Face à cette réalité, des réalignements logiques sont en cours. La semaine dernière, l’Assemblée nationale vénézuélienne a approuvé le Traité de partenariat stratégique et de coopération avec la Fédération de Russie. Ce traité renforcera la collaboration militaire, qui a déjà conduit à l’ouverture de la première usine de Kalachnikov dans la région de Maracay, en partenariat avec l’entreprise publique russe Rosoboronexport, pour la production de 70 millions de cartouches par an pour les fusils d’assaut AK 103. Les accords avec Moscou ont également permis le développement conjoint de systèmes de navigation par satellite (GPS) alternatifs, indépendants de ceux manipulés par les États-Unis.
Caracas dispose actuellement du système russe Glonass, qui permet une géolocalisation indépendante de la surveillance du Commandement Sud.
Les mouvements de corsaires dans les Caraïbes ont également suscité des déclarations de hauts responsables de la République populaire de Chine.

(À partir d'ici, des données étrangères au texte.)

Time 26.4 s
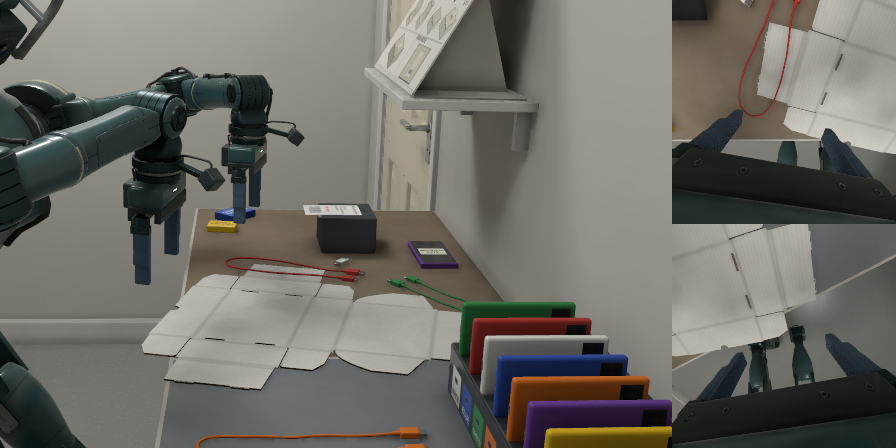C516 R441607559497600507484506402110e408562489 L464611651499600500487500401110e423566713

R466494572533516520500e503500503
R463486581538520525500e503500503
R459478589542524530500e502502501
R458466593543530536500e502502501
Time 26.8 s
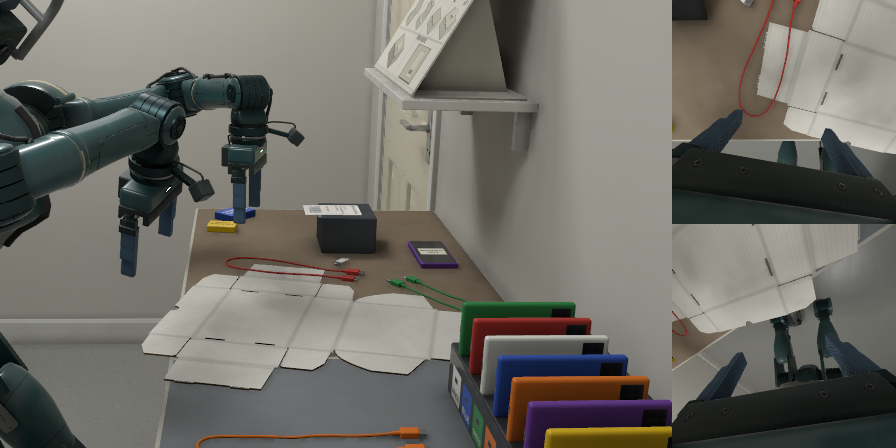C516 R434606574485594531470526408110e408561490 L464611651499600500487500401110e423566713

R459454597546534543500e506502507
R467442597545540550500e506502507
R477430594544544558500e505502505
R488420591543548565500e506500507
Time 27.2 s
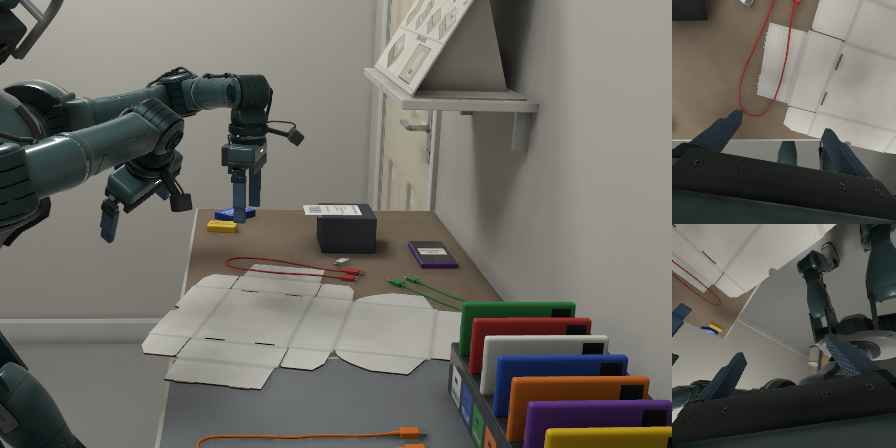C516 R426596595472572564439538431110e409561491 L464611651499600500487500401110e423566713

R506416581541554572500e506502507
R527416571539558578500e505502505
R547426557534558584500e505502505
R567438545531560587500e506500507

Son ministre de la Défense, Dong Jun, qui s’exprime rarement en public, a exhorté à ne pas accepter la logique interventionniste : « …la mentalité de la guerre froide ne s’est pas encore dissipée… La mémoire historique doit servir d’avertissement constant pour reconnaître et s’opposer à la logique hégémonique et aux actes d’intimidation déguisés en de nouvelles formes.» Dong a également souligné que la puissance du Sud global est « invincible, insufflant une force motrice à l’histoire », et a promis une coopération avec ces pays en matière de sécurité.

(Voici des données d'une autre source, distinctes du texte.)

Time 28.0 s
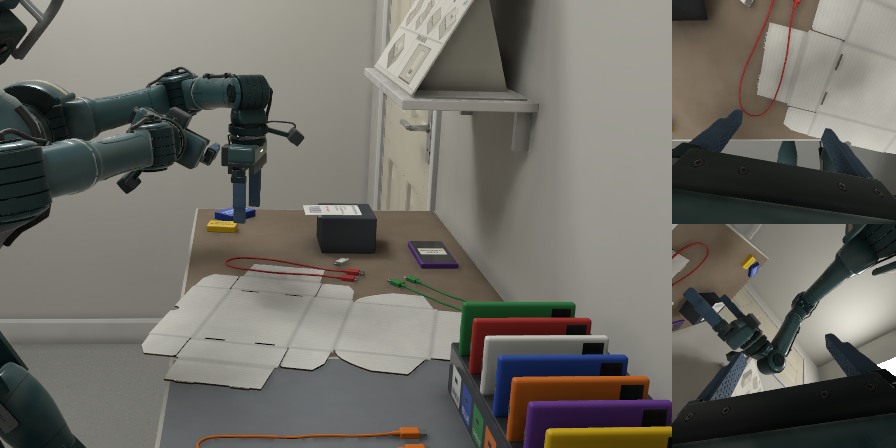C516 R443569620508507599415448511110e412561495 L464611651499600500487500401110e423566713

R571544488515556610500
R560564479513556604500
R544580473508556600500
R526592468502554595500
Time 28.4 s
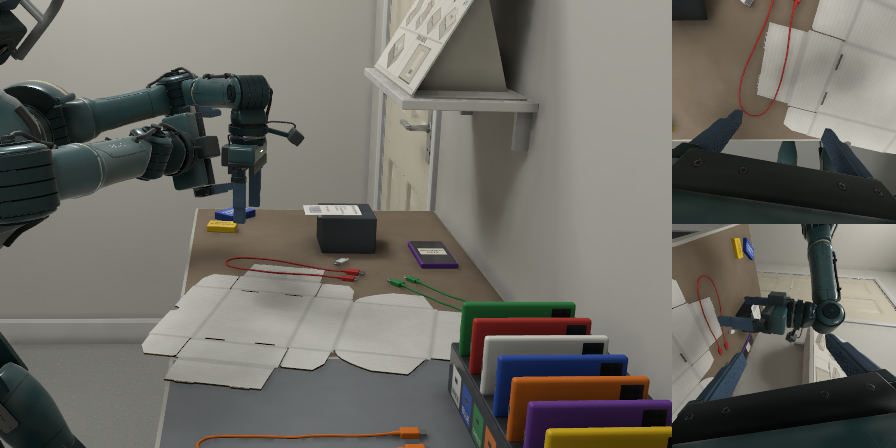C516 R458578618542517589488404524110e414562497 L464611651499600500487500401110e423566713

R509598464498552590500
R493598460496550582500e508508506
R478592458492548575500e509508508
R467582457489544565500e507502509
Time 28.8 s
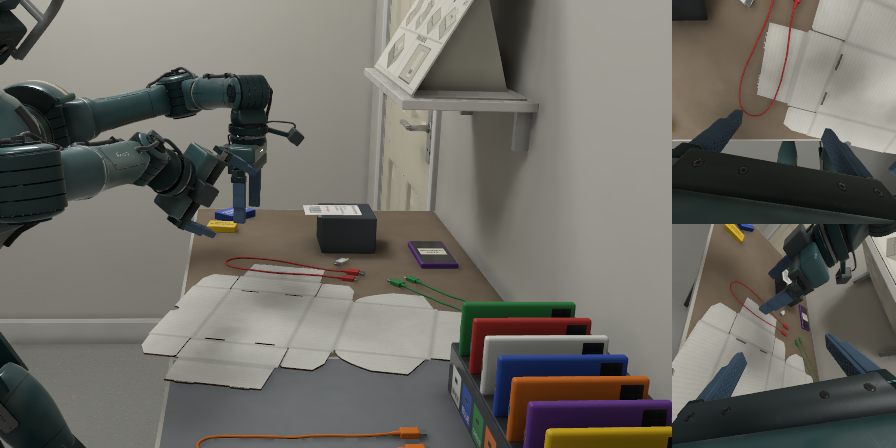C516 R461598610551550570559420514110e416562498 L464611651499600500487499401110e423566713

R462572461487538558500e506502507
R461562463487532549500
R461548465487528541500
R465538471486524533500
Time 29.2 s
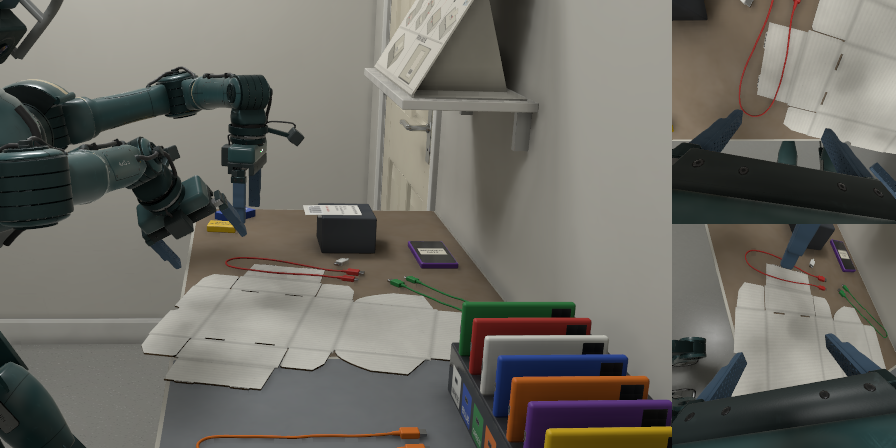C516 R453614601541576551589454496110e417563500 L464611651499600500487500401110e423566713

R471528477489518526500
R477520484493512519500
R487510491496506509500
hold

En 1961, ils ont échoué lors de l’invasion de la Baie des Cochons à Cuba. Dans les années 1970, ils ont imposé le Plan Condor par le feu et le sang. Dans les années 1980, ils ont financé les Contras nicaraguayens et encouragé le génocide au Guatemala. En 1983, ils ont envahi la Grenade et, en 1989, le Panama. Bien que cette phrase ait été répétée ad nauseam, il sera toujours nécessaire de la mémoriser : « Les États-Unis semblent destinés par la Providence », a écrit Simón Bolívar, « à affliger l’Amérique de misère au nom de la liberté.»